[
https://issues.apache.org/jira/browse/YARN-389?page=com.atlassian.jira.plugin.system.issuetabpanels:comment-tabpanel&focusedCommentId=13718504#comment-13718504
]
Omkar Vinit Joshi commented on YARN-389:
----------------------------------------
[~zjshen] [~bikassaha] I think we should reject the problematic requests at
allocate call but not when it is accepted. As that will be a problem.
* For allocate call today we are only rejecting requests if their request is
more than what cluster has but we don't do any validation w.r.t. how much a
single container will need to run. I think we should add that check.
SchedulerUtils#validateResourceRequest().. thoughts??

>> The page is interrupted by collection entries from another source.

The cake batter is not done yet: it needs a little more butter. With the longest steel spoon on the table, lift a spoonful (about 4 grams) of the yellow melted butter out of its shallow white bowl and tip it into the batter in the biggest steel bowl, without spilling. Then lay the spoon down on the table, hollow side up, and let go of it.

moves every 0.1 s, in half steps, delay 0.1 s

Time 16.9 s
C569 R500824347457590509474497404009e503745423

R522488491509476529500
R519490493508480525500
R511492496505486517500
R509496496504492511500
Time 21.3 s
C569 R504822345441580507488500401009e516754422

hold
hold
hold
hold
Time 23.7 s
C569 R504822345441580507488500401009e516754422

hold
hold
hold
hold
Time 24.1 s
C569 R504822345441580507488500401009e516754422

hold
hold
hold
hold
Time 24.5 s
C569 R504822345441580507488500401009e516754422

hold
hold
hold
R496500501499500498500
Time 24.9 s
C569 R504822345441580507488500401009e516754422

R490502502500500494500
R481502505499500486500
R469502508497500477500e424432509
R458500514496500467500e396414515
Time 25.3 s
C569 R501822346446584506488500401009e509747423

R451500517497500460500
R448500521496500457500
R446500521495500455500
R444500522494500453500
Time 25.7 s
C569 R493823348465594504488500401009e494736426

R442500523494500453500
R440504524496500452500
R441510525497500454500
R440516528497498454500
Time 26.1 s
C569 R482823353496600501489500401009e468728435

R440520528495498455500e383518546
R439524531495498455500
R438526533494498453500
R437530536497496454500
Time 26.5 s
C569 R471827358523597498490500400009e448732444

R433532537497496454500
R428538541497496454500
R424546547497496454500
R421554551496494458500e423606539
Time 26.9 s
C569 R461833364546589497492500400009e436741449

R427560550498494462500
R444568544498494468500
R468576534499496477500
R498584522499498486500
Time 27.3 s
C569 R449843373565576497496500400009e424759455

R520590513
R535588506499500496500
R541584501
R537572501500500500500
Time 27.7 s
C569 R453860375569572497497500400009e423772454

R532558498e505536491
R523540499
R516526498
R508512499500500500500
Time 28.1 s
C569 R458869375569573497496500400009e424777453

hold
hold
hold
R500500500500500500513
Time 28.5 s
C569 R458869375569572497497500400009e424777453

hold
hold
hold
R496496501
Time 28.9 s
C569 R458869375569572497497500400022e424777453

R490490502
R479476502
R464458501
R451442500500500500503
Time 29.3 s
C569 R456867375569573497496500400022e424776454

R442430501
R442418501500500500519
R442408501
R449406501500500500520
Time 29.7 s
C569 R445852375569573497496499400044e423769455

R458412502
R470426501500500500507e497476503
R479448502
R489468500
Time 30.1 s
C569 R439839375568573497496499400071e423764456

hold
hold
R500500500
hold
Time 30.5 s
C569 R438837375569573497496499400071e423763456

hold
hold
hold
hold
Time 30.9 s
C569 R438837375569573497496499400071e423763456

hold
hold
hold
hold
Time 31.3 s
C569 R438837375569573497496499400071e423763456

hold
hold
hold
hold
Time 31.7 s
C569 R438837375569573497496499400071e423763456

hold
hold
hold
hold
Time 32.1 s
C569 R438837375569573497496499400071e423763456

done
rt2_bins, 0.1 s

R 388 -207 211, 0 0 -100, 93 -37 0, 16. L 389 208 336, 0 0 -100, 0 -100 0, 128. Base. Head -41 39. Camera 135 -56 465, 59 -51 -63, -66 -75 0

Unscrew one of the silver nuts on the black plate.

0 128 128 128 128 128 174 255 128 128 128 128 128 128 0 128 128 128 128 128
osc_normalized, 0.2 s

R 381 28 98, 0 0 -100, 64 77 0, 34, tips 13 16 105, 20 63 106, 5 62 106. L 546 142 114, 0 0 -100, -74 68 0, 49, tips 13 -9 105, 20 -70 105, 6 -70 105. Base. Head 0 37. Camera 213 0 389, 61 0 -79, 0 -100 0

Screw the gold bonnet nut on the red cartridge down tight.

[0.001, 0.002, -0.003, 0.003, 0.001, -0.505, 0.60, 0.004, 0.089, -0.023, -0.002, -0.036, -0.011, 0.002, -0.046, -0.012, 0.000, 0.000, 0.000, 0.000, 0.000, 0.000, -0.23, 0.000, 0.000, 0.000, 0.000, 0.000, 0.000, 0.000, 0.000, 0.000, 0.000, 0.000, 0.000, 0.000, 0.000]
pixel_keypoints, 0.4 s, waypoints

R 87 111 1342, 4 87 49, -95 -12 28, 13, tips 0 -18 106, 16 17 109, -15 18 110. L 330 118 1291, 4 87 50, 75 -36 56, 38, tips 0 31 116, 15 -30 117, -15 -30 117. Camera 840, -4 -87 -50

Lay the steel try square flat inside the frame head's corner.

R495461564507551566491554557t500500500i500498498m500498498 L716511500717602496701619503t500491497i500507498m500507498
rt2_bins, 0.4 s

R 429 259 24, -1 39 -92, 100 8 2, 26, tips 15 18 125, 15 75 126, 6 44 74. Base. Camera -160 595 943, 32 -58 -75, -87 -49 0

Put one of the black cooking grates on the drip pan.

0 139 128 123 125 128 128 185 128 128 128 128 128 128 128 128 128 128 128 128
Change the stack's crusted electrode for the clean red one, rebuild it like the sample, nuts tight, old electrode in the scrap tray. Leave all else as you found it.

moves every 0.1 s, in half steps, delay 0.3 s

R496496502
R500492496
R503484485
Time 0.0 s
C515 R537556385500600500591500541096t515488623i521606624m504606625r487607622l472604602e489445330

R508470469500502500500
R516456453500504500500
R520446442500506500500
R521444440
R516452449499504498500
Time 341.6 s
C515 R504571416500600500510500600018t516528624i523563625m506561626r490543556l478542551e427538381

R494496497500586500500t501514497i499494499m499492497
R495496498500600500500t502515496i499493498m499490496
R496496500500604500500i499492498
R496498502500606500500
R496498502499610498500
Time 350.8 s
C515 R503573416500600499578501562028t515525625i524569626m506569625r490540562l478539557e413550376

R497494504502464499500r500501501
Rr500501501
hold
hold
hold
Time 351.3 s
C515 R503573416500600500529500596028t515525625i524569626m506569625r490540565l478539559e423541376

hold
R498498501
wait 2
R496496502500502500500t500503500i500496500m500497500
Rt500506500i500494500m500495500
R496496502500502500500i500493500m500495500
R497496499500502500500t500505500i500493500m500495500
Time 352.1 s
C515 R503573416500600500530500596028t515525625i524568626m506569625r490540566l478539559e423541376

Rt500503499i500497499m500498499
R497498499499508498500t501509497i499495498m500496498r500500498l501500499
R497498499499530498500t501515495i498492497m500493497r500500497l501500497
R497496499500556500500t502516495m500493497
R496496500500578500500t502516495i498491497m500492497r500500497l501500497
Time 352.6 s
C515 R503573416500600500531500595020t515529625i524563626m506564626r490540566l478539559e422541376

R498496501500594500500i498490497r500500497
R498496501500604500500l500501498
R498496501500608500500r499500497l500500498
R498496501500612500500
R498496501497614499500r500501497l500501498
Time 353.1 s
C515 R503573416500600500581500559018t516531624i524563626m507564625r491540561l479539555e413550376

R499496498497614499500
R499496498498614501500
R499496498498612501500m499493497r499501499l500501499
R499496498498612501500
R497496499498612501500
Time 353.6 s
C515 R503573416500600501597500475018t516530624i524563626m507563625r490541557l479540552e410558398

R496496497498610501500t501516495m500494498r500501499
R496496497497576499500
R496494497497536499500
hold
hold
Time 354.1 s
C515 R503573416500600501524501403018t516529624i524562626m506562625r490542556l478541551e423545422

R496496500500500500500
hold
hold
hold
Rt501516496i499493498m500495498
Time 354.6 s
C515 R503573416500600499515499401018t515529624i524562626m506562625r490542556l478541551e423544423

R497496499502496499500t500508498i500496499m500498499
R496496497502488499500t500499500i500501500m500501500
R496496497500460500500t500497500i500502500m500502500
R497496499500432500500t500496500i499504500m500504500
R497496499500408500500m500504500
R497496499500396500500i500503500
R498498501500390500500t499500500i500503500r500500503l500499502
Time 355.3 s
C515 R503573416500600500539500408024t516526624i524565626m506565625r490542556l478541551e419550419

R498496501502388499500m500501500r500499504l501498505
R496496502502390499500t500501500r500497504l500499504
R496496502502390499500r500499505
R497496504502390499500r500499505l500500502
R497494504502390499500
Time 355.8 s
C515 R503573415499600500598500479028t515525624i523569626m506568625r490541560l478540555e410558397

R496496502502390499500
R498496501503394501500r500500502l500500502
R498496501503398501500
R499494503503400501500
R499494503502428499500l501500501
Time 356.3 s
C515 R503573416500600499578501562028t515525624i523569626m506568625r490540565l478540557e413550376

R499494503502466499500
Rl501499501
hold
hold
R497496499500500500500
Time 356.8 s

* We can not reject requests once they are accepted. How the AM will come to
know which requests were rejected later? is there anyway we can inform AM about
the accepted (earlier) but now rejected requests? One more thing to be
considered here is that Node manager having large amount of resources may go
down and come back in short span.. (node reconnect or..node removed and added
back after very small time)..in whichever case we should not reject that
request if it was accepted....large jobs will definitely suffer if few nodes
restart in very short span.. thoughts?
> Infinitely assigning containers when the required resource exceeds the
> cluster's absolute capacity
> --------------------------------------------------------------------------------------------------
>
> Key: YARN-389
> URL: https://issues.apache.org/jira/browse/YARN-389
> Project: Hadoop YARN
> Issue Type: Bug
> Reporter: Zhijie Shen
> Assignee: Omkar Vinit Joshi
>
> I've run wordcount example on branch-2 and trunk. I've set
> yarn.nodemanager.resource.memory-mb to 1G and
> yarn.app.mapreduce.am.resource.mb to 1.5G. Therefore, resourcemanager is to
> assign a 2G AM container for AM. However, the nodemanager doesn't have enough
> memory to assign the container. The problem is that the assignment operation
> will be repeated infinitely, if the assignment cannot be accomplished. Logs
> follow.
--
This message is automatically generated by JIRA.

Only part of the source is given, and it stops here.